Загранка часть3

Валентин Добкин 2
                ЗАГРАНКА

                Часть 3
               
   Чтобы мы меньше сравнивали, реже задумывались и вообще не умничали,  для нас разработали целую систему идеологических забав.
  Команда советских врачей арендовала на первом этаже шестиэтажного здания двухкомнатную крупногабаритную квартиру. Квартира предназначалась для, так называемого, «Красного уголка». Одна из комнат гордо носила звание «Ленинская комната». Там к глухой стене приставили стенд с огромным портретом пролетарского вождя. На других стенках развесили портреты неестественно помолодевших престарелых членов политбюро. Также кнопочками пришпилили вырезки из советских газет, где рассказывалось о достижениях в народном хозяйстве, о решениях и постановлениях очередного съезда КПСС и пр.

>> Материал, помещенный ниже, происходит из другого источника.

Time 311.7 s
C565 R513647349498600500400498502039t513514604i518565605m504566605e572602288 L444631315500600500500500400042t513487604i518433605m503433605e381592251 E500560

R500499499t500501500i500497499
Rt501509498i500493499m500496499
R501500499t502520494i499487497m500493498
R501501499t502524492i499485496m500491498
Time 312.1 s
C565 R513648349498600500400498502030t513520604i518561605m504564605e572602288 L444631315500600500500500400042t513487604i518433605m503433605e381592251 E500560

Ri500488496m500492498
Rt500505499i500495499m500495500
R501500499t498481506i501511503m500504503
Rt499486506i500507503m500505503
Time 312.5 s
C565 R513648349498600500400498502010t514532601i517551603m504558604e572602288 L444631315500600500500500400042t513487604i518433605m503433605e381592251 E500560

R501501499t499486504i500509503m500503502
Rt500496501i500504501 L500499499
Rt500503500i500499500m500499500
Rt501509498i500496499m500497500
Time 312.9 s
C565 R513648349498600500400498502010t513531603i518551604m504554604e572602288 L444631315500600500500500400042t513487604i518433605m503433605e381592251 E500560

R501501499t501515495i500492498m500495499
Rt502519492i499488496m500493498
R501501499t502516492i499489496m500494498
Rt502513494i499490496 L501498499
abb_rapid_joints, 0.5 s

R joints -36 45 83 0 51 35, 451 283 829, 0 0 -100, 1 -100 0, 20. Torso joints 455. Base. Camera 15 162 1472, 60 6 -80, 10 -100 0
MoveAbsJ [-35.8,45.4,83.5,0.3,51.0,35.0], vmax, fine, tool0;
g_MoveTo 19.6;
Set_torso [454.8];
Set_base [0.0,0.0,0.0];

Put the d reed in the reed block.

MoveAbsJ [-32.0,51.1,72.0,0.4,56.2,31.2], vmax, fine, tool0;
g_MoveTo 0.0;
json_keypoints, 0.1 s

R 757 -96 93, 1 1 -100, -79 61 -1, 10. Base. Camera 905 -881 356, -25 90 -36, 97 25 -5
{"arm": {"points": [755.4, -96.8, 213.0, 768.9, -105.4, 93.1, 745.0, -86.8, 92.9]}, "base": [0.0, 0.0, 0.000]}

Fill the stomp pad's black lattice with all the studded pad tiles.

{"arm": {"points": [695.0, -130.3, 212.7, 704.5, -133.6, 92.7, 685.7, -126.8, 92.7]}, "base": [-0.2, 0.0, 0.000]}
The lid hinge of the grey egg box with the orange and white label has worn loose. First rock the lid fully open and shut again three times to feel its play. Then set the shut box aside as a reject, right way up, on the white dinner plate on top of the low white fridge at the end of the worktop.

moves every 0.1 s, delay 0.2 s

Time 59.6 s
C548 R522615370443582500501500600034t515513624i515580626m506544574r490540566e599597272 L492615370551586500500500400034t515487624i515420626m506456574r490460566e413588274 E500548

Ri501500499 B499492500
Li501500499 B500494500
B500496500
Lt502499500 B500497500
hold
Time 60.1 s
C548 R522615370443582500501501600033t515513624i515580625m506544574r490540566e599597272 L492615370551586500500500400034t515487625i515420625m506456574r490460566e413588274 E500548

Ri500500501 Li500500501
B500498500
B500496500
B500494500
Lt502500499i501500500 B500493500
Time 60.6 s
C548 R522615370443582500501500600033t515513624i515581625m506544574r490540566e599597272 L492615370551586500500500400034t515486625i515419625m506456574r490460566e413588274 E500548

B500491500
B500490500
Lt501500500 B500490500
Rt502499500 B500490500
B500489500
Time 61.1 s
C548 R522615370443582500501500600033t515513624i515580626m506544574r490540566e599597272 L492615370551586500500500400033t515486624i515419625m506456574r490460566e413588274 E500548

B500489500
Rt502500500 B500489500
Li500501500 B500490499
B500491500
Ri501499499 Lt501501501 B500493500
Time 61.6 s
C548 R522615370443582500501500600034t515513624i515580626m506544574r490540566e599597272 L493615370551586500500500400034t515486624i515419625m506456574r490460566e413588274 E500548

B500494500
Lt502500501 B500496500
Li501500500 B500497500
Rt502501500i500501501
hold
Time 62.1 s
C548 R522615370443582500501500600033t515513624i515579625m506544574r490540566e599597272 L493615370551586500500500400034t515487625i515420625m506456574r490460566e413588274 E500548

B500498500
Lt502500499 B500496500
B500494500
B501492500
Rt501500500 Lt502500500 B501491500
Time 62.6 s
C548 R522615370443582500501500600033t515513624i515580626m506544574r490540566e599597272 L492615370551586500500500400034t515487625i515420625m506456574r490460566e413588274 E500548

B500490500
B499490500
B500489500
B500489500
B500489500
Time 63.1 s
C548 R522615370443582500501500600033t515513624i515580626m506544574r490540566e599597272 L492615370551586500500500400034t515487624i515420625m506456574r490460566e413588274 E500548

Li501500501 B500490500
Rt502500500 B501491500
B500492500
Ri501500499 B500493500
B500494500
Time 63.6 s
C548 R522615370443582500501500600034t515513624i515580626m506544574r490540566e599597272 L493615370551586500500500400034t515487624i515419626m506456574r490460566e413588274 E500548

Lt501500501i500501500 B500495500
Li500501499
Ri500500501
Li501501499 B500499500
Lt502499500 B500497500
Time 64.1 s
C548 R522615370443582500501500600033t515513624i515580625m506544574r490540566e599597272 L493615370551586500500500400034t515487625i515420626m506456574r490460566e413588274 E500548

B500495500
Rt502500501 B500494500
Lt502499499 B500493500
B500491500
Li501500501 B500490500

  Но, несмотря на всё это, существовало строжайшее указание, которое для меня до сих пор неразгаданная тайна.  При общении с иностранцами в быту и на работе коммунисты ни в коем случае не должны были признавать себя коммунистами. Нужно было говорить: «Я член профсоюза». Почему? Может быть, партии стало стыдно за всё то, что она сотворила со своим народом? Но, как-то не похоже. Моя бабушка любила повторять пословицу: «Копченые глаза дыма не боятся». Да и весь мир знал, кто в Союзе управляет государством. Кто руководящая и направляющая сила.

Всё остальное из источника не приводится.